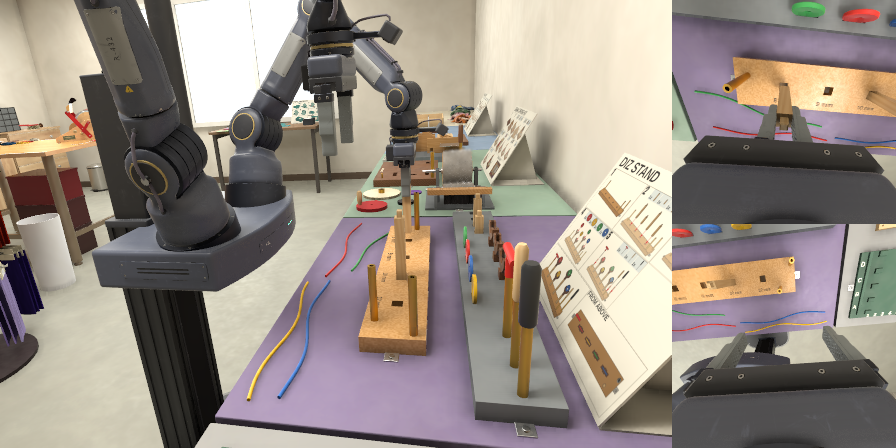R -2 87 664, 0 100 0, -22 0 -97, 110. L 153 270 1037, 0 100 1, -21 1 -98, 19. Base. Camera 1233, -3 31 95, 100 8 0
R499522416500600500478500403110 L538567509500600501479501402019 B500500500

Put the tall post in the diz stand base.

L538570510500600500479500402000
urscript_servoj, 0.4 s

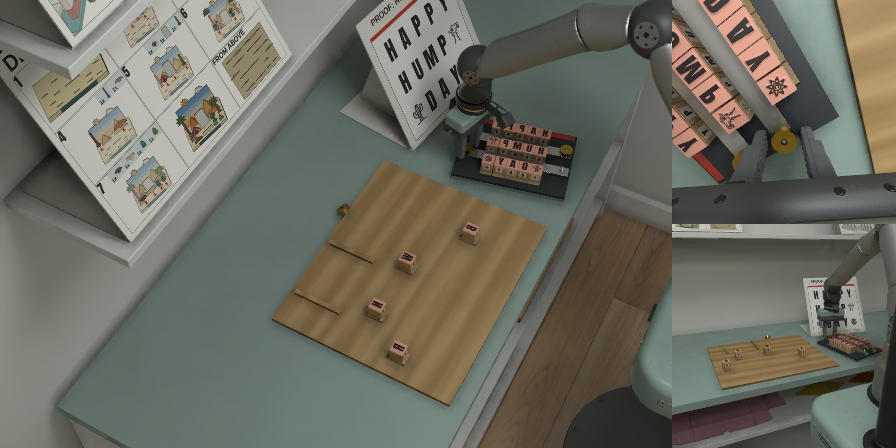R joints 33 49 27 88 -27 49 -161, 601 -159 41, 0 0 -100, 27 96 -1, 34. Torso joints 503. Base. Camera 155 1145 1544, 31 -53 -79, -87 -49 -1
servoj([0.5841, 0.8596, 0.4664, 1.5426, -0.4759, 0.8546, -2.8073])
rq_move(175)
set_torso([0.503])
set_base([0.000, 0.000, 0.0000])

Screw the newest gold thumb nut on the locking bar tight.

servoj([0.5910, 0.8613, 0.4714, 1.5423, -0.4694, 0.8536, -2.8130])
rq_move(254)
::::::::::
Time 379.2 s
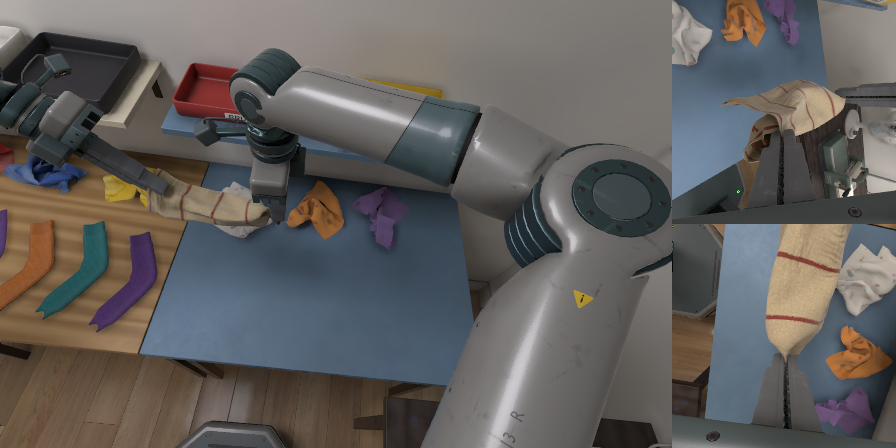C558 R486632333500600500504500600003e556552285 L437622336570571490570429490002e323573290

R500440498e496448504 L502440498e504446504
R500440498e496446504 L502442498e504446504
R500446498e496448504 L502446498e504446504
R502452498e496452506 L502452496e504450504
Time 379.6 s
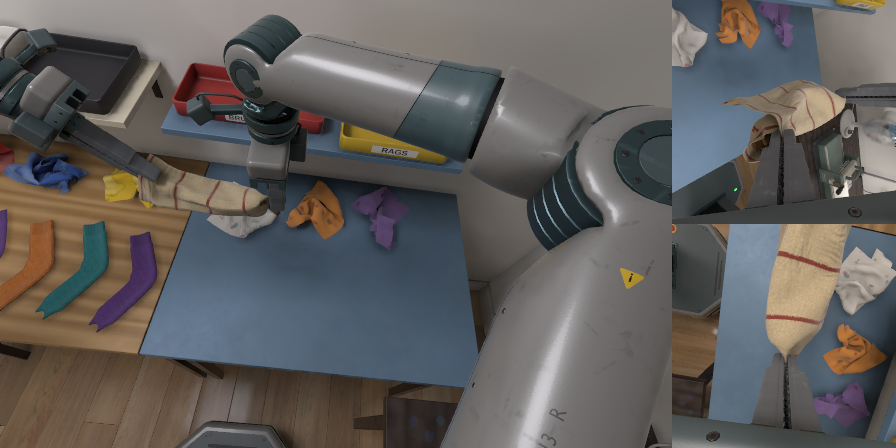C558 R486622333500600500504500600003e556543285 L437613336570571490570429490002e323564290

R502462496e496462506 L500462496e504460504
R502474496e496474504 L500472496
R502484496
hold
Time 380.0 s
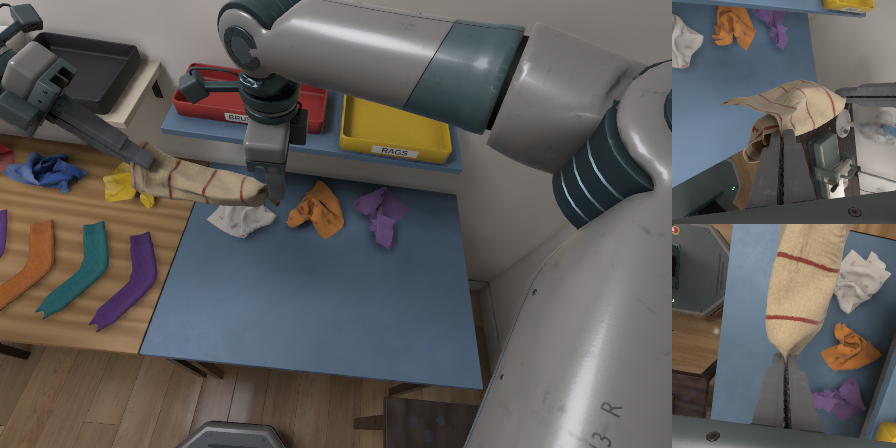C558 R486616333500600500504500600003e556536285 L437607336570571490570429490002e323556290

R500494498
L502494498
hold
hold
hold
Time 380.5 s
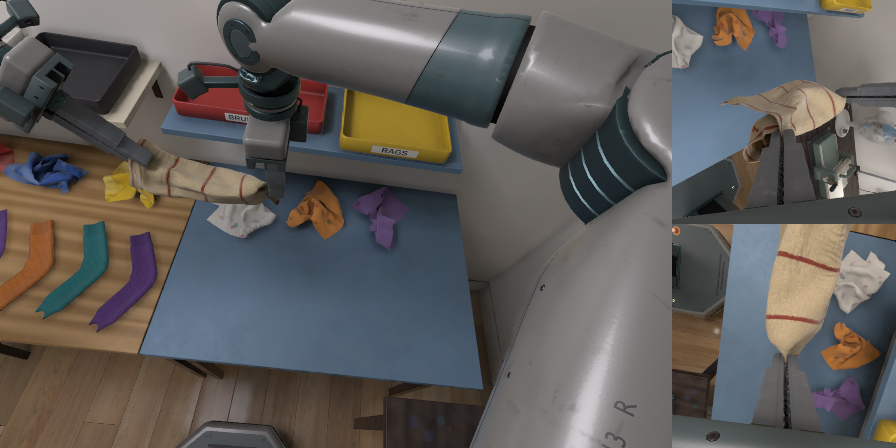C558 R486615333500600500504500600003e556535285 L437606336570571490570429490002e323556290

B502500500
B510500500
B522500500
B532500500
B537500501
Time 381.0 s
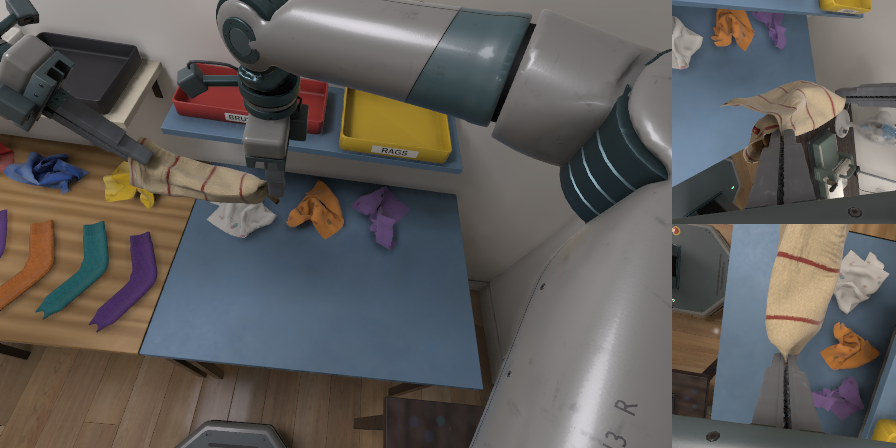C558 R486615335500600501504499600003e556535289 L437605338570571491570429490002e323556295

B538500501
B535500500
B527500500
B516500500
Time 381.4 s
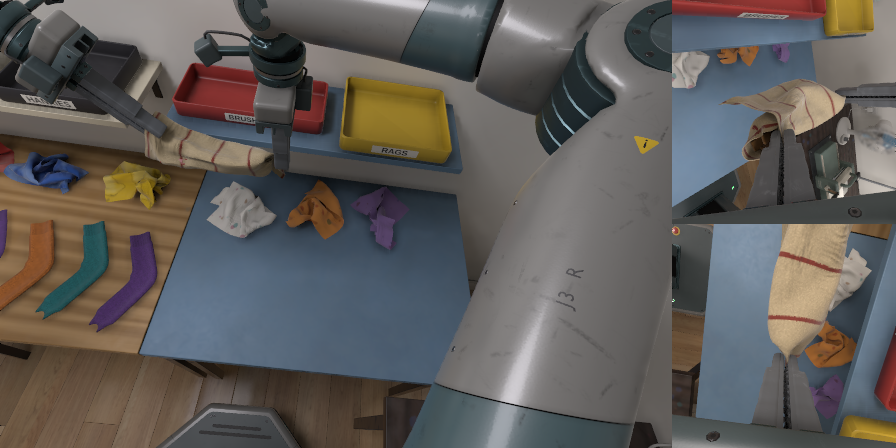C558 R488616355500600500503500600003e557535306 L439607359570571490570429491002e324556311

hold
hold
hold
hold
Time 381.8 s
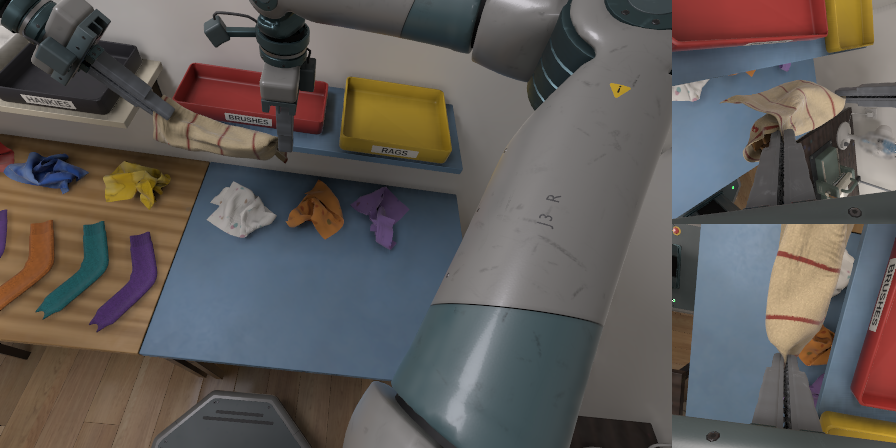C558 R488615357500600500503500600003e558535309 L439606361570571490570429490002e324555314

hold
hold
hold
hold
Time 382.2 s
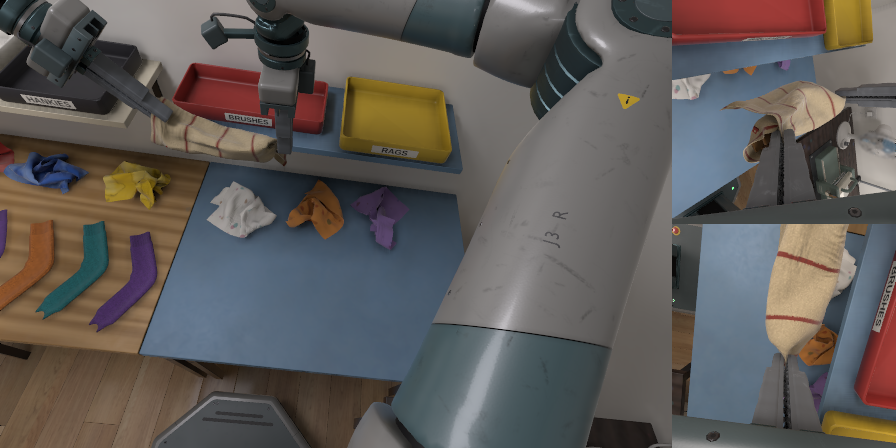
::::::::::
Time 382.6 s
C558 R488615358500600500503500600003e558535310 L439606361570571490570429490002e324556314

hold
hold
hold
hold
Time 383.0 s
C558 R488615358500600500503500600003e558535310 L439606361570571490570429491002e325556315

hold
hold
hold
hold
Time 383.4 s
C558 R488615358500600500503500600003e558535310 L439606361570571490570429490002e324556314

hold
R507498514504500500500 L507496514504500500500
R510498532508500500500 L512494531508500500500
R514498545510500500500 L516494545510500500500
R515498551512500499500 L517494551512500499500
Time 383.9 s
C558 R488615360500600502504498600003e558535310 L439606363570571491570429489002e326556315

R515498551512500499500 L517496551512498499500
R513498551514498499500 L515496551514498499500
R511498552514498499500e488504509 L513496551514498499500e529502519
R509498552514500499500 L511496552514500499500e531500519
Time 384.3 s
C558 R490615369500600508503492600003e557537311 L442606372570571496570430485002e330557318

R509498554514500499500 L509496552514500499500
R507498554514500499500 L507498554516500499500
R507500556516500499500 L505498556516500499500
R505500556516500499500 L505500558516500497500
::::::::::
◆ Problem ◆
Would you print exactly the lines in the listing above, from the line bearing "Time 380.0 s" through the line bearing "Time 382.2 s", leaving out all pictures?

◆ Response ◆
Time 380.0 s
C558 R486616333500600500504500600003e556536285 L437607336570571490570429490002e323556290

R500494498
L502494498
hold
hold
hold
Time 380.5 s
C558 R486615333500600500504500600003e556535285 L437606336570571490570429490002e323556290

B502500500
B510500500
B522500500
B532500500
B537500501
Time 381.0 s
C558 R486615335500600501504499600003e556535289 L437605338570571491570429490002e323556295

B538500501
B535500500
B527500500
B516500500
Time 381.4 s
C558 R488616355500600500503500600003e557535306 L439607359570571490570429491002e324556311

hold
hold
hold
hold
Time 381.8 s
C558 R488615357500600500503500600003e558535309 L439606361570571490570429490002e324555314

hold
hold
hold
hold
Time 382.2 s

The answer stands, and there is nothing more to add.